I made the mistake of just telling them to bring down anything that was too small and it almost cost me hundreds of dollars. Why? One of them thought they could weed them out just by looking at the tags. They didn’t realize that clothes aren’t cut the same. Dodged that bullet! But making them actually model the clothes (even when they dragged and whined about it) helped them see what they really had and let me see what I really needed to spend money on. Not to mention that they can grow over 2″ from eating all your food over the summer. I have them do the following:
- Reach up to the sky. I should see no tummy! That goes for guys and girls. You’re not on the cast of Fame, so you shouldn’t dress like it.
- Touch your toes. I should see no booty! No underwear, cracks or crevices.
- Stand up straight. No highwaters, please. And that goes for pant legs and sleeves! Your wrist bone shouldn’t be peeking at me.
- Stand in front of a window. I better not see through it.
- Two length tests: the fingertip test on shorts for my daughter (she likes at/below the knee anyway so that’s actually a non issue) and for my sons, shorts MUST fall at least 1 inch below the knee. Why? Because you should look more like a bball player now in your bball shorts, not a bball player from the 70’s, ya dig??
- The most important question: Do you like it?
I don’t buy clothes anymore that they don’t like. I’ll find it sitting in the closet or shoved under the bed. I’m not the micromanaging, “I bought it, you’re gonna wear it”, wasting my own time and money arguing with you about it, trying to find where you hid it parent. Y’all can if you want. That’s not my style. I like tranquility in my home. Let your children know they have options and that you care what they like. They should figure out what they like, discover who they are, their style and feel comfortable in their own skin. Believe me, we have a lot less arguments, grounding and other stuff than other households. It’s because our children know they can talk to us and we know their opinion is valued. Do they “win” all the time? No. But this is not a game. We’re a family. If one loses, we all lose. We’re all in this together. So yeah, my kids’ opinions matter. They don’t rule the roost, but they matter.

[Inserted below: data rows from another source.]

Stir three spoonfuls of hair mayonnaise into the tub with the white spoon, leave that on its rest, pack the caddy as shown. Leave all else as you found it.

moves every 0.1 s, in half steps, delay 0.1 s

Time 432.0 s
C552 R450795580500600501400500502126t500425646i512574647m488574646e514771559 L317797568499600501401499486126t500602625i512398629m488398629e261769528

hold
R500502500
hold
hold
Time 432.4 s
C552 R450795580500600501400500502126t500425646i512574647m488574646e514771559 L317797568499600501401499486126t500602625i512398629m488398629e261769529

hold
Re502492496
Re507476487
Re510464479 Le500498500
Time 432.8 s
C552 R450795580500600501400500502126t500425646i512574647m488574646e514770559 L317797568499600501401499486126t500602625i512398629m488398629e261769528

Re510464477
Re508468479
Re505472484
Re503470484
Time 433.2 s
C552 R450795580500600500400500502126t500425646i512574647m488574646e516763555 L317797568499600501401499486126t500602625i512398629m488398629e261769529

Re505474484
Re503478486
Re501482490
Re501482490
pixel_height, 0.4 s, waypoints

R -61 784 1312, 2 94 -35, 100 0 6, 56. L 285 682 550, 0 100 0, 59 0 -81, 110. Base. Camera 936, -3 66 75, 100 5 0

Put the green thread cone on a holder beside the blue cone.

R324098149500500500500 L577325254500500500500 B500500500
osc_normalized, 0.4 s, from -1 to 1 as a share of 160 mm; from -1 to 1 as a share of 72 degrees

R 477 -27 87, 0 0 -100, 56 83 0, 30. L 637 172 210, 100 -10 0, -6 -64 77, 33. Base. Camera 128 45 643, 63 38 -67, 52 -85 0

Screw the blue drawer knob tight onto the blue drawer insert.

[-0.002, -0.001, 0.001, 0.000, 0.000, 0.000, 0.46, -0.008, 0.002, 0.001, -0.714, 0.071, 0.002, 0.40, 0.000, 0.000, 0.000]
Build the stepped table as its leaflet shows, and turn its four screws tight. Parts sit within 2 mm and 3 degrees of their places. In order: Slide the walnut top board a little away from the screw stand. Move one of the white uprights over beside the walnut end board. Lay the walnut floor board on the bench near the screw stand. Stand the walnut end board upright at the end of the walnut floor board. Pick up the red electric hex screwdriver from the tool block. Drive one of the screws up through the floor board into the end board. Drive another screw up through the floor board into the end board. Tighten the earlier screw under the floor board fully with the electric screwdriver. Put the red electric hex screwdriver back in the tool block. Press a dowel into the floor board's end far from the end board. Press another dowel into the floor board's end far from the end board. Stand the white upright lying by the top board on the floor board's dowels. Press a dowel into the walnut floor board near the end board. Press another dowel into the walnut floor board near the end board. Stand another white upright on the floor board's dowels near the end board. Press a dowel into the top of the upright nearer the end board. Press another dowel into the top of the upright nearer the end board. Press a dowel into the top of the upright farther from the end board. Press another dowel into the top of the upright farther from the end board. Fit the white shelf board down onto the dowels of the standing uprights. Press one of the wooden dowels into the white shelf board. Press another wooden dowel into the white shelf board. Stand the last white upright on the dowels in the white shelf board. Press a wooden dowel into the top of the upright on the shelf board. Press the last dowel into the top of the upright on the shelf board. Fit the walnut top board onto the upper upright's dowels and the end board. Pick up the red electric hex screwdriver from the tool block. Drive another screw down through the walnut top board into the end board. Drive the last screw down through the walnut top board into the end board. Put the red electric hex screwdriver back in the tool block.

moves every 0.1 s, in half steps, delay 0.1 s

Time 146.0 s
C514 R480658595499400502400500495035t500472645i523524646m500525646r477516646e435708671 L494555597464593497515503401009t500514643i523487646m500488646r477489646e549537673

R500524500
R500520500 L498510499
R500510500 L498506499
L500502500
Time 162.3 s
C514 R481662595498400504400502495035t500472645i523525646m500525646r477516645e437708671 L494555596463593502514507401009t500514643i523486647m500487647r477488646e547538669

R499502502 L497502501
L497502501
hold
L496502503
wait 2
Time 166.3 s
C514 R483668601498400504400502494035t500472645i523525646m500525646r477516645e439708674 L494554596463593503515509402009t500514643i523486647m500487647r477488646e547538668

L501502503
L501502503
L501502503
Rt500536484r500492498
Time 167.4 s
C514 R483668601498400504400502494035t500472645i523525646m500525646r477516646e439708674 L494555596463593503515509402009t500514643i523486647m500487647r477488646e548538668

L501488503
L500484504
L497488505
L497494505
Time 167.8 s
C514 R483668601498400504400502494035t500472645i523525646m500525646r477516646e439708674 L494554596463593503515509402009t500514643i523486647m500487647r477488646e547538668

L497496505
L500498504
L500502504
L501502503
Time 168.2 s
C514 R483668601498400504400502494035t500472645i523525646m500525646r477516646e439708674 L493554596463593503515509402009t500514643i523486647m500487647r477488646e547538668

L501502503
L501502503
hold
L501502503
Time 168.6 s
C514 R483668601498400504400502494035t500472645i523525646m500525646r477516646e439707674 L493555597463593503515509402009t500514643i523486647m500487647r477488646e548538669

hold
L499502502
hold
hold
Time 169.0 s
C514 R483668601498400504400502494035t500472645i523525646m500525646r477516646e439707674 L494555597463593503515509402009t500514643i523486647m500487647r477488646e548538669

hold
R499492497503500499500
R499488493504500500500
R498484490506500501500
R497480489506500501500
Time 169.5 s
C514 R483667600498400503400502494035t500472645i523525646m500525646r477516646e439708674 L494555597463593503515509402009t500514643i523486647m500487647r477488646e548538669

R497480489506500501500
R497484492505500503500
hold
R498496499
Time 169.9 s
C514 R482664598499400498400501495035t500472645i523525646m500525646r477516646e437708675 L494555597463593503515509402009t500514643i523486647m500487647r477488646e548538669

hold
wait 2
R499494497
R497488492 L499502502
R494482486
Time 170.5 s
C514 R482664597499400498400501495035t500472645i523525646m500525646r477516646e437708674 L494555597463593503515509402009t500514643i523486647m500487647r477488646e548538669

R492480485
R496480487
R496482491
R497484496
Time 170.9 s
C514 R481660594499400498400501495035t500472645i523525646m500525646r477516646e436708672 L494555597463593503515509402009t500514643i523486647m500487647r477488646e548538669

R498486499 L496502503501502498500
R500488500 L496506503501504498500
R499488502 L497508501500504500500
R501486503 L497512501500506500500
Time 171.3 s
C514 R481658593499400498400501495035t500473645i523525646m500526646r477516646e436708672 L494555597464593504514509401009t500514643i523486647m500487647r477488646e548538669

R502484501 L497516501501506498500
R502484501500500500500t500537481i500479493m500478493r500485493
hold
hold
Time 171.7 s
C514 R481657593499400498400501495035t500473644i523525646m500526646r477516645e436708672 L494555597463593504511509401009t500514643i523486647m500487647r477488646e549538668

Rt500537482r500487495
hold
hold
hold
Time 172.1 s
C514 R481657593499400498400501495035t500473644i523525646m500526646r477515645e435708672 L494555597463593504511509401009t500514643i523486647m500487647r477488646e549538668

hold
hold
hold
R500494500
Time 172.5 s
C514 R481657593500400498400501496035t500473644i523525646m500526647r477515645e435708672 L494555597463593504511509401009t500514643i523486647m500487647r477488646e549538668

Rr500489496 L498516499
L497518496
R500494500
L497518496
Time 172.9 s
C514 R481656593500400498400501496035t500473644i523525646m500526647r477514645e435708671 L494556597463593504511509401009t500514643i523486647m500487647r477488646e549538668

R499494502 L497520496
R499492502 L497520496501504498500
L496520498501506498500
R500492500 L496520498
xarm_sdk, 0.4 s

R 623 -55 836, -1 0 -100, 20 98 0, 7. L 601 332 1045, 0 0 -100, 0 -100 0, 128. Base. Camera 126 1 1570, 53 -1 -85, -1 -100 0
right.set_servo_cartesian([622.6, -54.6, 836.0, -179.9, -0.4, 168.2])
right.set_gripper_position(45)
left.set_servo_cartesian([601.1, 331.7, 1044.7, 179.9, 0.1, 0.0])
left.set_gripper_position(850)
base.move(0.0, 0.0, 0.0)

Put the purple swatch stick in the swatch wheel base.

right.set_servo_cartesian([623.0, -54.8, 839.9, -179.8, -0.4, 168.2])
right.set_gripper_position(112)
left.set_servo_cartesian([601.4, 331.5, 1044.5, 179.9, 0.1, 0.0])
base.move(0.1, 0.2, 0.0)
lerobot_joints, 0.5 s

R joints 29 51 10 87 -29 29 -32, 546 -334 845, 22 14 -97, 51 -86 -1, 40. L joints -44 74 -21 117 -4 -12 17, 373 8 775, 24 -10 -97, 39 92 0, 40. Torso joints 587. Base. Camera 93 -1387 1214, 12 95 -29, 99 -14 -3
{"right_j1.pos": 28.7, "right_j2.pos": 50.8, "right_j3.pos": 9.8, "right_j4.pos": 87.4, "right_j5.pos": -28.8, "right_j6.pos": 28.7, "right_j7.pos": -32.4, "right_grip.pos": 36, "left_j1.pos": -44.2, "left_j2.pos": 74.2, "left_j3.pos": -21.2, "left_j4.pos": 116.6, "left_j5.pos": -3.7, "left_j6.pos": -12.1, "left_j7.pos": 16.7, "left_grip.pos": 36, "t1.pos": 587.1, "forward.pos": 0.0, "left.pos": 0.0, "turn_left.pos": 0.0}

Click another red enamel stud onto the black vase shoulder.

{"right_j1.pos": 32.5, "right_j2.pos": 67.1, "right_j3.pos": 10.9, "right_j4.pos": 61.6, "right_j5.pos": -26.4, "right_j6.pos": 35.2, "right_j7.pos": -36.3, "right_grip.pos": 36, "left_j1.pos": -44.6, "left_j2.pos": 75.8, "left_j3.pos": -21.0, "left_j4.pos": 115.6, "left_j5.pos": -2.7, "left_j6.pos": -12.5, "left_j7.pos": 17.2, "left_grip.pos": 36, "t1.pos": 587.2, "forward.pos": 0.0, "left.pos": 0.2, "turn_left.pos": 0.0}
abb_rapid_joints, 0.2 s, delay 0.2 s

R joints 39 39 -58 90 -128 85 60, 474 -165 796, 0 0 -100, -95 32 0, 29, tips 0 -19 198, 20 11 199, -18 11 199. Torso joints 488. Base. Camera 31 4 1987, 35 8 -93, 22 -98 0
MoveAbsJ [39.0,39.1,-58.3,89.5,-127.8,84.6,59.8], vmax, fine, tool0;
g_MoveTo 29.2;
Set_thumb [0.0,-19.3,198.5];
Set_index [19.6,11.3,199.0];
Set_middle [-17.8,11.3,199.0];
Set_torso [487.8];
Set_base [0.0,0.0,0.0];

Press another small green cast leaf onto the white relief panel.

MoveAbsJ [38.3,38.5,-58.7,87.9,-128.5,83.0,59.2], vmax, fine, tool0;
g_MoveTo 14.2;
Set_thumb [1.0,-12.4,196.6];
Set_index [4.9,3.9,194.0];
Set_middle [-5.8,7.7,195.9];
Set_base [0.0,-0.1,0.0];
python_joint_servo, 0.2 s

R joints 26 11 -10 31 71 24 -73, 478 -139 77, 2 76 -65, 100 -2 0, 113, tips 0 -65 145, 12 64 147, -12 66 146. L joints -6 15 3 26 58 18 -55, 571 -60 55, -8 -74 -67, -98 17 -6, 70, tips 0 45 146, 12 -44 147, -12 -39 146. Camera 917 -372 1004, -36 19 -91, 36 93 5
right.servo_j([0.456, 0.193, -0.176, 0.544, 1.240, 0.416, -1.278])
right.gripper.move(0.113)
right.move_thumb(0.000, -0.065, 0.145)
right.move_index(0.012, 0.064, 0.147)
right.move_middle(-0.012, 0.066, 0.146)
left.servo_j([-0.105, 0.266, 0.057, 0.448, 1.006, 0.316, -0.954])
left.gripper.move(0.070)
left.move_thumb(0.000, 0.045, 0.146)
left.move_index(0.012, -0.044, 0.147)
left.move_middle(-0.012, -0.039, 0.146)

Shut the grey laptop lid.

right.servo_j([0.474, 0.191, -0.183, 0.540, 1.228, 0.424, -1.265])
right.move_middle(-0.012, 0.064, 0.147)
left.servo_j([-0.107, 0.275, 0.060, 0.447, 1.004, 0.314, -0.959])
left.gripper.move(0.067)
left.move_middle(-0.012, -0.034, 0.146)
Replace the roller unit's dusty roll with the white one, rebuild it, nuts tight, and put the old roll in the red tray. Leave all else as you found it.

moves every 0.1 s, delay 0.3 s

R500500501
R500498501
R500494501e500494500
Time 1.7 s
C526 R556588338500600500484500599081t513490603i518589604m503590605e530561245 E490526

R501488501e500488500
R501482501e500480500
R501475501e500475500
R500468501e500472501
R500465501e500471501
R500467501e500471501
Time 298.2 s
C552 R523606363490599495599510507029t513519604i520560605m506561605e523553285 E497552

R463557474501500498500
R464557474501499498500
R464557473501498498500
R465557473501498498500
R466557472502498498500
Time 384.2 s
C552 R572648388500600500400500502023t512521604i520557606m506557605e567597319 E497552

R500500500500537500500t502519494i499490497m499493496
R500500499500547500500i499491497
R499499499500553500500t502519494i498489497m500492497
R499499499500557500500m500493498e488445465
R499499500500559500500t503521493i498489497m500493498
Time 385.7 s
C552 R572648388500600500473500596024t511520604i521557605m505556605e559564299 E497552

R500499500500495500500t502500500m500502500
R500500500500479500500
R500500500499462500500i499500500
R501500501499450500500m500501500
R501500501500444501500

Small story & I’ll let y’all go. My dad was INFAMOUS for buying me ugly clothes. I mean HELLA-UGLY. Like my dad had in his mind, “Girl, I want you to scare folk off” ugly! I’ll never forget those uglier than the Bill Cosby sweaters that he used to get me. And corduroy pants!!! AND IT NEVER MATCHED, Y’ALL! Jesus, I don’t know how I survived my childhood. Oh, if that wasn’t bad enough, he also got me glasses that had the big bug lenses. You know, the ones the Kardashians think are so hot but are definitely not? Yeah, all I needed was a VW written on my head. I looked just like a bug. (I still owe my mama a talking to for not intervening in that mess! Let me get her on the phone RIGHT NOW! )
I absolutely HATED my dad for that. I rarely got any say on what I wore. It was always what they wanted. I felt like a human doll. Well, worse. There’s nothing like having to EXPLAIN your clothes to people. I had to do something. So what did that result in? Say it with me, ladies! CHANGING CLOTHES AT SCHOOL. Yeah. It was ridiculous, but that’s what I did. It would have worked, too. Until that day I decided to be fast and wear a mini-mini-mini-skirt. That resulted in a phone call home & a really bad “conversation” at home.
So what am I saying? Let your kids have some say in what they eat, wear and carry to school. It won’t kill you to give them options you can both live with. As a matter of fact, sit them with you when you shop online. There may be some things they want that you don’t know about. At all costs, maintain peace in your home, child!
Ok, that’s all for now. I’ve gotta go do some other stuff. I’ll have more good stuff for you soon.